Q - (A propos du Proche-Orient)

R - Le Quartette a montré depuis des mois qu'il était un outil nécessaire pour faire avancer la paix. Le fait que les Nations unies, l'Union européenne, la Russie et les Etats-Unis puissent se réunir à des intervalles réguliers pour essayer d'avancer, pour essayer de proposer ensemble un certain nombre de pistes, est un élément essentiel. Se pose la question de l'attitude à tenir pour cette prochaine réunion du 20 décembre et en particulier de la publicité à donner à la feuille de route qui pourrait être adoptée. Certains Etats, c'est le cas des Etats-Unis, estiment que, dans le contexte politique et en particulier en raison de la perspective électorale en Israël, il convient d'adopter une certaine retenue. Vous savez que la France, que l'Europe, aurait souhaité que cette feuille de route puisse être adoptée et publiée. C'est notre sentiment, nous l'exprimons en souhaitant que cela soit possible. En tout état de cause, il est important de préserver cette capacité, ce forum essentiel qui permet de rapprocher les points de vues, de faire des propositions et d'avancer. La paix est urgente et le travail ne doit pas cesser.

Q - (A propos de l'Iraq)

R - Il y a, dans la déclaration iraquienne, des zones d'ombre et nous faisons confiance au président de la Commission de contrôle, M. Hans Blix, au directeur de l'Agence internationale de l'Energie atomique pour éclaircir ces zones d'ombre, pour vérifier les informations qui figurent dans la déclaration, et pour avancer dans la voie qui guide la diplomatie française comme d'ailleurs la communauté mondiale, le désarmement de l'Iraq.

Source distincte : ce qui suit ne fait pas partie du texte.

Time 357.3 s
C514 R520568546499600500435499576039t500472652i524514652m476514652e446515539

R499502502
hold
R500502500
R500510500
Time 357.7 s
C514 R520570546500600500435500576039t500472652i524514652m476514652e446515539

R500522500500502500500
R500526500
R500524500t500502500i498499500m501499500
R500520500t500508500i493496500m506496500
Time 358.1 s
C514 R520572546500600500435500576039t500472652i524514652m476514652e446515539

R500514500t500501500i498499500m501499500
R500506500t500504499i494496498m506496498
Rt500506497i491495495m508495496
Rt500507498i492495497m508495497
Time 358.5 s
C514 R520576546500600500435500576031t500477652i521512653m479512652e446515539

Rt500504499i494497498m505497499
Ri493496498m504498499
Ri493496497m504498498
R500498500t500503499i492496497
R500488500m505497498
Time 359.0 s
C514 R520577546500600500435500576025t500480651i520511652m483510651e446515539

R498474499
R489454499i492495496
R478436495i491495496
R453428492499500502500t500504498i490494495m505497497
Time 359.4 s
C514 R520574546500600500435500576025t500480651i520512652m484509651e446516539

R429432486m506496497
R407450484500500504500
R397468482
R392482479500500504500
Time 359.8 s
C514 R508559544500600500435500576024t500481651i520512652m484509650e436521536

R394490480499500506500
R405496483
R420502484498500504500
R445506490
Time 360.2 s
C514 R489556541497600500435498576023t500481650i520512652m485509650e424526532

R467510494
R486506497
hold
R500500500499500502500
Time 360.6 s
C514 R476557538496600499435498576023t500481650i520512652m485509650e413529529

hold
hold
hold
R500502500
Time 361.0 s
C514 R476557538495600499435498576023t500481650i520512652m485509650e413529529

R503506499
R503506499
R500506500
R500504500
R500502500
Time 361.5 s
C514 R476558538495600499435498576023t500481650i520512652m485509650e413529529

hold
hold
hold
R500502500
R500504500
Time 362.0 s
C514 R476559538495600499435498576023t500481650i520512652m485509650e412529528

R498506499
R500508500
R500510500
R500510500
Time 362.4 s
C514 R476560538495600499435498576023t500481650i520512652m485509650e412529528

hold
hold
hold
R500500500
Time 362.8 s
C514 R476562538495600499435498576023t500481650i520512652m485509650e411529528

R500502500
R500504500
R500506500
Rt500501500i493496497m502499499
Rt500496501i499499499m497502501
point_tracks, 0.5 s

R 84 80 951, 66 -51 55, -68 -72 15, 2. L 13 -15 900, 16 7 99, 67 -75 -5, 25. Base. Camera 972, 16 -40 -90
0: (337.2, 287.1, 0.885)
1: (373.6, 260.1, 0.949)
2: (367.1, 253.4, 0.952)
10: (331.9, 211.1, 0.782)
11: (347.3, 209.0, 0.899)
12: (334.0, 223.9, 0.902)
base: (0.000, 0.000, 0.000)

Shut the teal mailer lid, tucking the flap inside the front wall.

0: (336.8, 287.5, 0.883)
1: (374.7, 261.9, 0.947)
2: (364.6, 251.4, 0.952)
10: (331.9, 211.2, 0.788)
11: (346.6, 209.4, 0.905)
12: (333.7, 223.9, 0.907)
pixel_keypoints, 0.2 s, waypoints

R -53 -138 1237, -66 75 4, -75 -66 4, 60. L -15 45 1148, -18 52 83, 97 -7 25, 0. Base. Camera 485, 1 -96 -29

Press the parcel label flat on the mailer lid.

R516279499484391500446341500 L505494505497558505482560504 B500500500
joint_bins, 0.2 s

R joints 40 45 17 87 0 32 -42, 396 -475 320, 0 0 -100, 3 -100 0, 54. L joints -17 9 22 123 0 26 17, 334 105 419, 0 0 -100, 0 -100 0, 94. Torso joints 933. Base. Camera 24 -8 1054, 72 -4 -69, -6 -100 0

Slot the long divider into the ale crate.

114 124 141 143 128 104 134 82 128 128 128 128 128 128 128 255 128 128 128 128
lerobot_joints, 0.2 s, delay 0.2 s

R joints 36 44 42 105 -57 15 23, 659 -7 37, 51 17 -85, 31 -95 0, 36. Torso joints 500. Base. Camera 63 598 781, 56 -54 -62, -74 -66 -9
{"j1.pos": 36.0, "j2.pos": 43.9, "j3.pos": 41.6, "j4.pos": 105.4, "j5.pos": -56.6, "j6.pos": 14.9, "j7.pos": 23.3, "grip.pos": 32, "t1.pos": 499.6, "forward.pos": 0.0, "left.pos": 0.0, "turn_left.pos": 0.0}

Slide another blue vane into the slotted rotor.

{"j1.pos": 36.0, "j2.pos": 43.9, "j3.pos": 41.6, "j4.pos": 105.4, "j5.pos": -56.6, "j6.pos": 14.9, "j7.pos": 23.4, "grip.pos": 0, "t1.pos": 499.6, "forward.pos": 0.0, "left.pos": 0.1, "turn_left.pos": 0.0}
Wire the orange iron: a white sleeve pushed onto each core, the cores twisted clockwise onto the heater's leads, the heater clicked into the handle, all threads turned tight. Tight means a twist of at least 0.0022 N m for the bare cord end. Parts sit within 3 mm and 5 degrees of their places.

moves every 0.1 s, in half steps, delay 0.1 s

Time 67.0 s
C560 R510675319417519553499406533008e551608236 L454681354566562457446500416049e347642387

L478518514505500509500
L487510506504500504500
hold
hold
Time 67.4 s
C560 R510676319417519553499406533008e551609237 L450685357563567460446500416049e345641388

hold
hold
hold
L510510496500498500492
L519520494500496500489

Nous l'avons dit et je le répète, l'objectif et l'exigence c'est de vérifier la volonté de coopération de l'Iraq pour avancer dans la voie du désarmement. Nous estimons que les inspections qui se sont déroulées au cours des dernières semaines, - une centaine d'inspections sur environ 80 sites -, se sont déroulées dans de bonnes conditions. Il est essentiel que cette tâche puisse se poursuivre, que le travail de la communauté internationale puisse être mené à bien.

S'il devait y avoir des manquements graves, des difficultés sur la route, vous connaissez alors la procédure, telle qu'elle a été définie par la résolution 1441, le Conseil de sécurité, sur la base du rapport de M. Blix, devrait être saisi, examiner l'ensemble des options, y compris bien sûr, le recours à la force.

Vous voyez bien que la France, de ce point de vue-là, a une position claire et assumera à chaque étape toutes ses responsabilités.